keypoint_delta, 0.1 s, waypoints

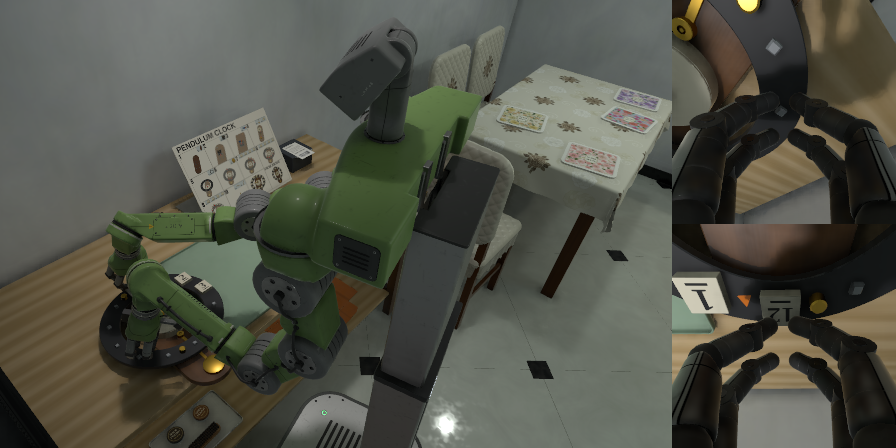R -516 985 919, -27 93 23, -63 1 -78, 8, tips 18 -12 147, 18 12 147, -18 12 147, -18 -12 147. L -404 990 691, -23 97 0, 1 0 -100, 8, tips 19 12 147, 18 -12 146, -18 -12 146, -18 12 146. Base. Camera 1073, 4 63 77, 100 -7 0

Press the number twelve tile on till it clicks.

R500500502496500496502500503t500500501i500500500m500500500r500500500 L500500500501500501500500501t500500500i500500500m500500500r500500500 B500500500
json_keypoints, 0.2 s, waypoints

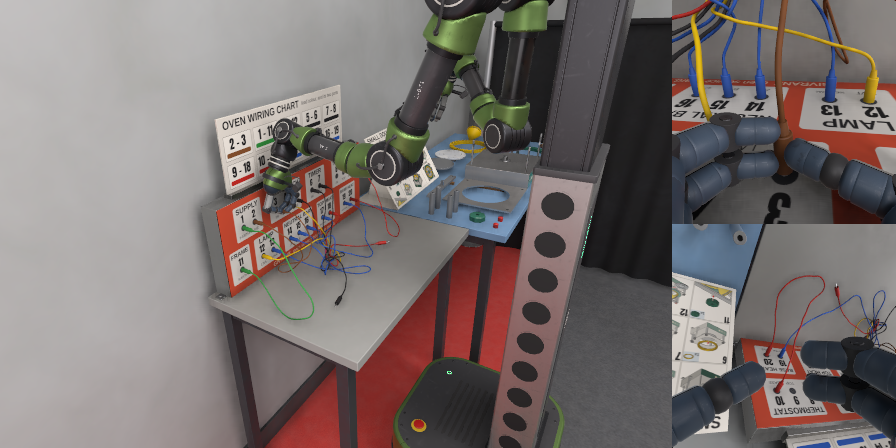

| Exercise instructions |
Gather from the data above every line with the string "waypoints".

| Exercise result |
keypoint_delta, 0.1 s, waypoints
json_keypoints, 0.2 s, waypoints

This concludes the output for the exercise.